A year later, Alex — a Jamestown native and just 26 years old — was found dead, a victim of fentanyl-laced heroin.

It was, like for so many others, a jump from prescription painkillers to heroin that proved deadly. And again, it started with pain.

On Monday, U.S. Sen. Kirsten Gillibrand, D-N.Y., visited the Mental Health Association in Chautauqua County to address what she referred to as the “over-prescription” of opioids for patients with short-term, acute pain and how this often leads to opioid addiction.
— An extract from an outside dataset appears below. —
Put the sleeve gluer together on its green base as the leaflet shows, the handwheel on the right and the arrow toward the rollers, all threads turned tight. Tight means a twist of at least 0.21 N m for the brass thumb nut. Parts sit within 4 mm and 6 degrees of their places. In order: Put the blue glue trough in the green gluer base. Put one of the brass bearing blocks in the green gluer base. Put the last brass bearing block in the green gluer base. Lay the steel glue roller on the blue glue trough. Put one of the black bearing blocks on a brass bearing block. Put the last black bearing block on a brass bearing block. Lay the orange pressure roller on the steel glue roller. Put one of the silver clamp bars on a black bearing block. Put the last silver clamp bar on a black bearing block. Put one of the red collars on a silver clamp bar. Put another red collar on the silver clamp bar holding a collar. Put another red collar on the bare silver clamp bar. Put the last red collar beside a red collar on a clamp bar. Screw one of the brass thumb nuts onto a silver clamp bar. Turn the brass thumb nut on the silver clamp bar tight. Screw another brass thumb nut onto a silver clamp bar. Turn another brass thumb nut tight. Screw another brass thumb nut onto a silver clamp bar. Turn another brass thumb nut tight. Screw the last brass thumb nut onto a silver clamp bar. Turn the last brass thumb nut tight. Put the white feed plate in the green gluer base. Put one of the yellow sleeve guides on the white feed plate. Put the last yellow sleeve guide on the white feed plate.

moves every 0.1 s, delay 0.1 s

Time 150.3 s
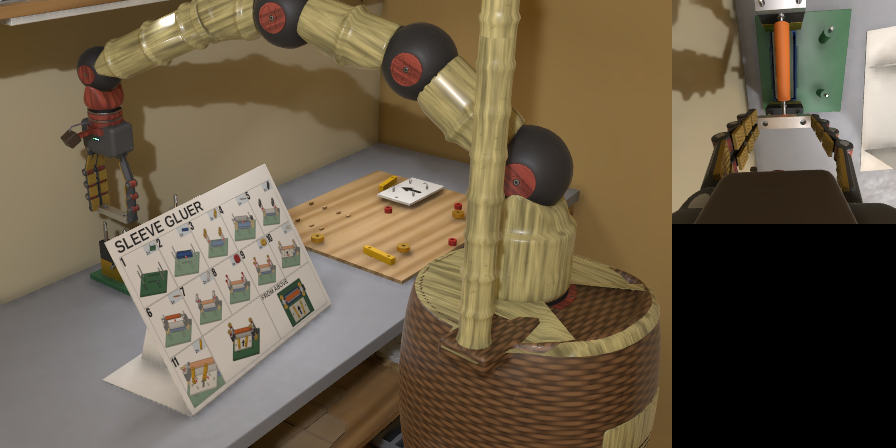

She called for the passage of the Opioid Addiction Prevention Act, bipartisan legislation sponsored by Gillibrand and U.S. Sen. John McCain, R-A.Z., that limits the supply of an initial opioid prescription for acute pain to seven days.

The limit would not apply to treatment of chronic pain, pain being treated as part of cancer care or other end of life care, or pain treated as part of palliative care or addiction treatment.

“Every year, we have thousands of men and women going in for routine treatments that don’t require more than a small dose of pain medication,” Gillibrand said. “They’re leaving with far more medicine than they need and they become addicted or they give the extra pills to a friend or family member who misuses the medication … or they leave it in their medicine cabinet where a younger person might steal it and bring it to a party.”

Under current federal law, a medical professional must register with the Drug Enforcement Administration in order to prescribe a controlled substance. This registration must be renewed every three years.

The proposed legislation would require medical professionals to certify, as part of their DEA registration, that they will not prescribe a Schedule II, III or IV opioid as an initial treatment for acute pain in an amount that exceeds a seven-day supply, and may not provide a refill as part of that initial prescription.

The bill is modeled after legislation already signed into law in New York state, and seeks to make it the law nationwide.

Sam Teresi, Jamestown mayor, voiced his support for the bill and took aim at those who would lobby against it.

“When I was looking over the tenets of the bill, I was left scratching my head saying who in their right minds could possibly be an opponent to something that is so basic, essential and common sense?” Teresi said. “My guess is there’s probably going to be opposition to (this) bill … not because it makes sense, not because it’s going to help save thousands of lives … but because they stand to gain a personal profit from it. That’s disgusting. The public good always needs to outweigh personal profit and gain.”

While the overall amount of opioids prescribed in the U.S. decreased between 2010 and 2015, the amount prescribed in 2015 was still three times as high as the amount prescribed in 1999. In response to this, the acting director of the Centers for Disease Control and Prevention, Anne Schuchat, said the amount of opioids prescribed in 2015 was enough “for every American to be medicated around the clock for three weeks.”

Dr. Lillian Ney, chair of the Health Care Action Team, and Kim Carlson, mother of Alex Foulk, also spoke at Monday’s press conference, encouraging those who have excess prescription pills to dispose of them.

A prescription pill dropbox is located in the lobby of the Jamestown Police Department.

Carlson, who said she had to “put her grief to good use,” is the founder of a nonprofit organization called A Fresh Start, which seeks to help those struggling with drugs or alcohol. For more information, visit www.facebook.com/afreshstartny.

In Western New York, between 2004 and 2015, the number of prescription opioid-related deaths rose by over 1,600 percent, from 16 deaths in 2004 to 277 deaths in 2015, according to the New York State Department of Health.